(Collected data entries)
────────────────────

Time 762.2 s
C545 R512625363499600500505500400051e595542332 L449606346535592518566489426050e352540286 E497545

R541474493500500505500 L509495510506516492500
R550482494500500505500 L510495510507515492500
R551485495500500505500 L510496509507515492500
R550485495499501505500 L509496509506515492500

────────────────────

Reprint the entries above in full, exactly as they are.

Time 762.2 s
C545 R512625363499600500505500400051e595542332 L449606346535592518566489426050e352540286 E497545

R541474493500500505500 L509495510506516492500
R550482494500500505500 L510495510507515492500
R551485495500500505500 L510496509507515492500
R550485495499501505500 L509496509506515492500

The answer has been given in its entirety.